Follow the hawk into present possibilities.
Outside the glass door, a movement caught my eye. I looked up just in time to see the large red-shouldered hawk lift off the deck onto the railing and then into the trees.
I have seen this many times before. He is a regular visitor and has a nest in our trees.
This time, he took me with him when he flew.
For a fleeting split second, I felt something and realized something completely different from what I had ever felt or realized before.
I realized that although we try to explain how birds, bees, and butterflies fly, we really can’t explain the how of it.
There are apparently rational explanations. Their wings fit this way or that, wing size and wing velocity, but the answer truly is that we only have a speculative knowledge of how it works.
At that moment, as the hawk lifted and took me with him, I knew why we couldn’t truly understand how these beautiful creatures fly. It is because we are trying to find the answer within a flat-line experience.
We don’t see the realm that they live in; the wings are really for us, and for them, flight is just another means of movement.

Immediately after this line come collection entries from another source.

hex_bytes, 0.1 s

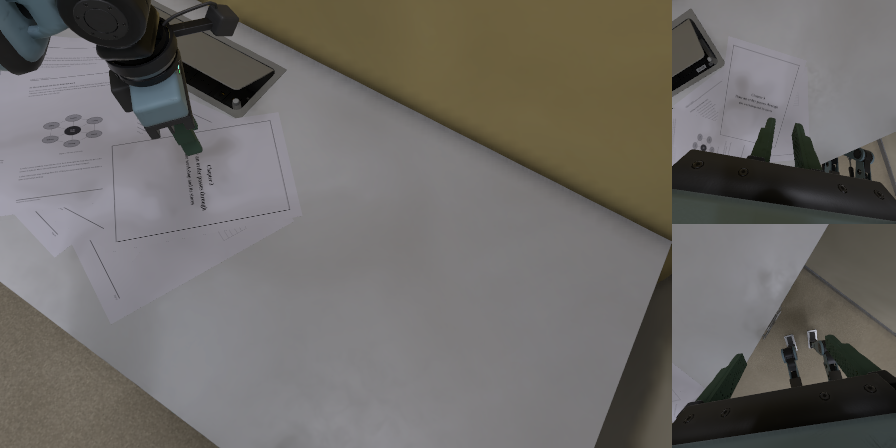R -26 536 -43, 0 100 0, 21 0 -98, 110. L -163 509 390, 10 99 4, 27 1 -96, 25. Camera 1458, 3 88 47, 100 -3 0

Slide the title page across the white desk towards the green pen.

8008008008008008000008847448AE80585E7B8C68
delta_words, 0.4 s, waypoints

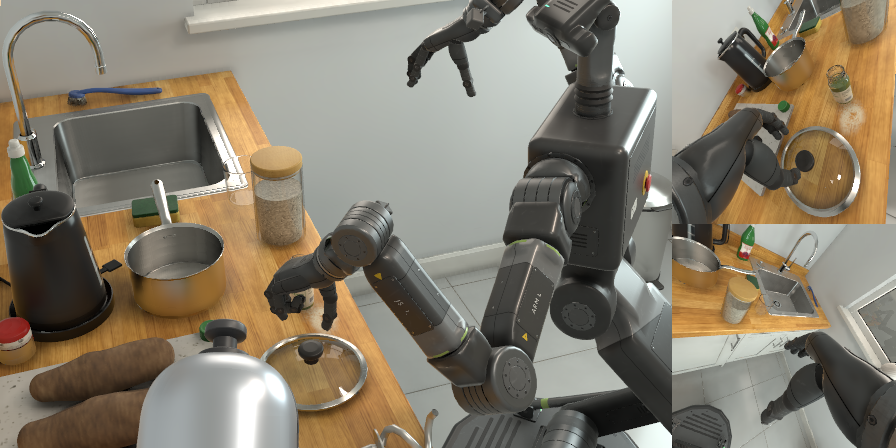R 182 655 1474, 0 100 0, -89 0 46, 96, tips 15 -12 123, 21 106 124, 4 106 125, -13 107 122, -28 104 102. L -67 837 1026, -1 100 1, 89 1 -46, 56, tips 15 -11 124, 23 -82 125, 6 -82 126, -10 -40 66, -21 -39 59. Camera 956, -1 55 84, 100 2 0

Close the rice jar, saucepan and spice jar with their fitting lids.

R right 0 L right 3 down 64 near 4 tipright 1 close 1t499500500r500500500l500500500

The inhabitants of Flatland knew only one dimension. The story revolves around a three-dimensional object coming into view, which could not be seen by those who only saw two dimensions.
When one character has a perception-shifting moment and sees a three-dimensional object, he tries to explain to everyone else what he saw. However, they couldn’t see it in their flatland realm, so they assumed he was crazy.
In some ways, it resembles Plato’s Allegory of the Cave. In this story, a group of people have been restrained in such a way that they can only see one blank wall in front of them. On that wall, the shadows of people walking behind them are reflected as they walk in front of a fire.
For the people who can only see that wall, that is the whole of reality. When one of them is freed, he sees the people, the sun, and the rest of the world. He returns to tell them what he has seen. They don’t believe him.
In both cases, an enlarged and expanded perception revealed what is always present but not visible in a limited perception of the world.
For that split second, I realized the hawk didn’t fly in our “realm.” He doesn’t fly in our experience of how the world works. He flies in another realm, where flying doesn't require wings, just a different perception of the world.
There have always been prophets, scientists, and spiritual seekers who consistently strive to shift their perception to see what is already present and then tell us about what they have found. Sometimes we listen. Sometimes, we act on what we have learned. Mostly, we ignore the possibilities.
Nature is a living example of the many realms that exist outside of our four-dimensional world.
Watch any part of nature with the desire to know outside of the five senses, and it will open the doors of perception to see the unlimited Reality that is already present. Sometimes, this Reality “leaks” into our current lives and shifts the outcome into more than is possible within the perception of being a human.
Imagine what we would live like if we consistently chose to see beyond the very limited abilities of our five senses. This choice could be our intent for our lives—to “know as we are known.” To follow the guidance of those who have told us that the Truth will set us free.
This is what the man in Flatland and The Cave tried to tell their friends and relatives. This is what the hawk helped me shift my perception to see.
Are you with me? Let’s be those who listen, follow, and shift to this spiritual perception of Reality, and then share it with those who are willing to shift with us.
Thank you, my hawk friend. It was a perfect gift.